Appleby, Hulya Yadsan-Appleby, and Gerhard Zauner
doi:
https://doi.org/10.26421/QIC13.7-8-8
Abstracts:
Symmetric Informationally Complete Positive Operator
Valued Measures (usually referred to as SIC-POVMs or simply as SICs)
have been constructed in every dimension ≤ 67. However, a proof that
they exist in every finite dimension has yet to be constructed. In this
paper we examine the Galois group of SICs covariant with respect to the
Weyl-Heisenberg group (or WH SICs as we refer to them). The great
majority (though not all) of the known examples are of this type.
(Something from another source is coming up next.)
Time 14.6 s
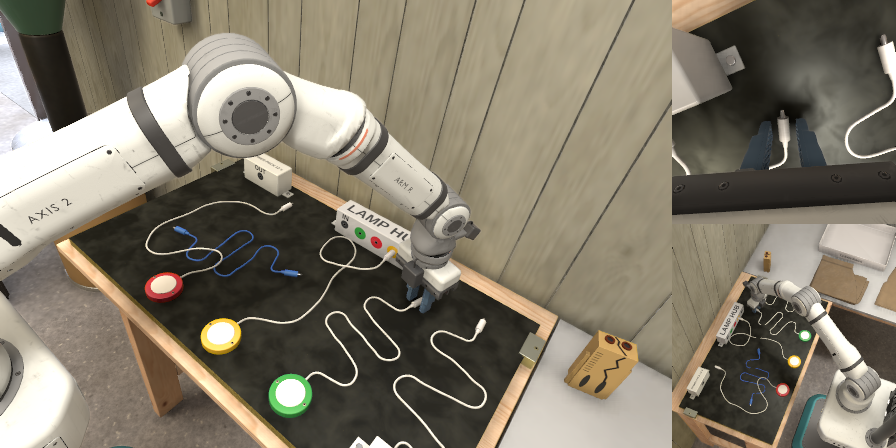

Scott
and Grassl have noted that every known exact WH SIC is expressible in
radicals (except for dimension 3 which is exceptional in this and
several other respects), which means that the corresponding Galois group
is solvable. They have also calculated the Galois group for most known
exact examples. The purpose of this paper is to take the analysis of
Scott and Grassl further. We first prove a number of theorems regarding
the structure of the Galois group and the relation between it and the
extended Clifford group. We then examine the Galois group for the known
exact fiducials and on the basis of this we propose a list of nine
conjectures concerning its structure. These conjectures represent a
considerable strengthening of the theorems we have actually been able to
prove. Finally we generalize the concept of an anti-unitary to the
concept of a g-unitary, and show that every WH SIC fiducial is an
eigenvector of a family of g-unitaries (apart from dimension 3).
Key words:
Quantum Measurement, Symmetric Informationally Complete
Positive Operator Valued Measure, Clifford Group, Galois Theory |